URL Shortener Design Flaw

With the rapid growth of Twitter and other microblogging services has come the rise of numerous URL shortening services. Some, like TinyURL, existed long before Twitter, but they all share a common problem that has been exacerbated by the increasing use of microblogging. They are a perfect mask for spammers. With these URL shortening services, anyone, including a spammer, can push any URL into the service and get back a shortened version under the domain of that particular shortening service. When the new, shorter URL is posted on a microblogging service or anywhere else, viewers cannot easily determine where the link might take them.

Since almost everyone on microblogging services is using the shortening services, it is impractical to avoid them or to blacklist the associated domains. There are ways to safely extract the end URL from the short version, but those methods are not currently readily available to the majority of users. Bit.ly, one of the shortening services, recently introduced warnings when they detected that a URL target might be malicious or intended for unsolicited use (spam). This is a start, but it is still retroactive. TinyURL offers, through a setting that users can enable (stored in a browser cookie), the option for users to see a preview of the target URL before being redirected. Bit.ly offers a Firefox extension for the same purpose. These options are better, but they still require that the end-user take some action for the extra protection.
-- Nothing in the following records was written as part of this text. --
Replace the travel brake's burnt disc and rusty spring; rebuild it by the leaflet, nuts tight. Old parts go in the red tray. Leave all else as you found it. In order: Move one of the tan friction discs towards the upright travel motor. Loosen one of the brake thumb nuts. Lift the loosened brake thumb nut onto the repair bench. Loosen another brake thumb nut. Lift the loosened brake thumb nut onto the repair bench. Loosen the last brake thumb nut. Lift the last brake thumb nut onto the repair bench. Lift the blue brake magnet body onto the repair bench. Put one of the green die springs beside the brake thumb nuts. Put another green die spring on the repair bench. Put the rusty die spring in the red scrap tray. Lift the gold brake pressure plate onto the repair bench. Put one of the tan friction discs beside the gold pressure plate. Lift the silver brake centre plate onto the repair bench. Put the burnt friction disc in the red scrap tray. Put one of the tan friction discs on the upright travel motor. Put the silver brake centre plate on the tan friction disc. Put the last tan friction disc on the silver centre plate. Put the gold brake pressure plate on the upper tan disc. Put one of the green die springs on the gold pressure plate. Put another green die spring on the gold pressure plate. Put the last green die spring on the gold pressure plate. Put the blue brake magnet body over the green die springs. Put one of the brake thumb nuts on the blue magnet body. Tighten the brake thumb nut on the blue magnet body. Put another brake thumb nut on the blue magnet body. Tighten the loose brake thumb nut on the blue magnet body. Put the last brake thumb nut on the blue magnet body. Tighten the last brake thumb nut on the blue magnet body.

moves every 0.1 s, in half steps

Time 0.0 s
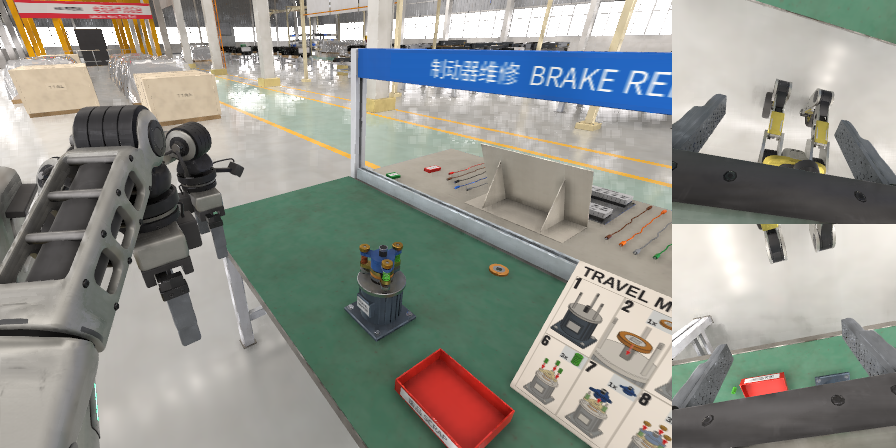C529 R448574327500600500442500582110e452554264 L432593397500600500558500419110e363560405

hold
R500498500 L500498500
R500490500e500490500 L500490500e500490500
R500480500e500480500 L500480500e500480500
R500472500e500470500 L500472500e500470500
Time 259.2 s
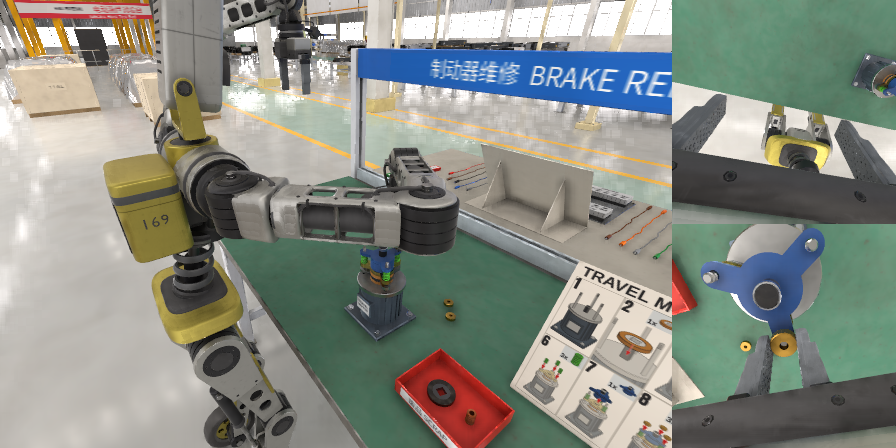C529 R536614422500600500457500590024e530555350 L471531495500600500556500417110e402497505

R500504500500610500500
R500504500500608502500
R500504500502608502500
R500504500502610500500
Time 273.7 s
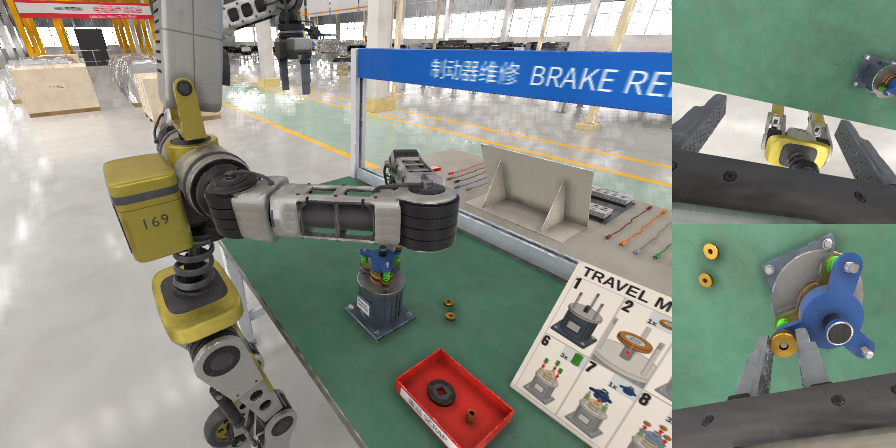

For administrators of sites like Twitter, there are very few options for screening shortened URLs.

Because of the variety of shortening services available, and the ability for users to pick from any of them (and post any arbitrary URL), the only way to dereference the URLs in a widely-supported manner is to actually attempt a simple HTTP request to each posted URL and, if the response code is 30x, then look at the "Location" response header. Thus far, I have seen no evidence of a major microblogging service doing any filtering on shortened URLs, but I would not expect them to disclose their anti-spam measures if they did. Since malware and spam attacks are targeting microblogging services with increasing frequency, filtering and blacklisting of URLs may soon become a necessity.

I can imagine two things that would go a long way toward protecting users from the increased threat and return the balance. First, browsers should include support for dereferencing links without visiting the targets, actively notifying users of the target URL when they are being redirected, and have that feature enabled by default only where the target is on a different domain. Second, microblogging hosts should introduce filtering of shortened URLs by checking all links posted on their services for redirects and then filtering those redirection targets, and they should coordinate blocking efforts to increase the effectiveness of the filtering.

Spammers are already taking advantage of shortened URLs, and the problem is only going to get worse unless we take action to destroy the advantage that shortening services currently give them.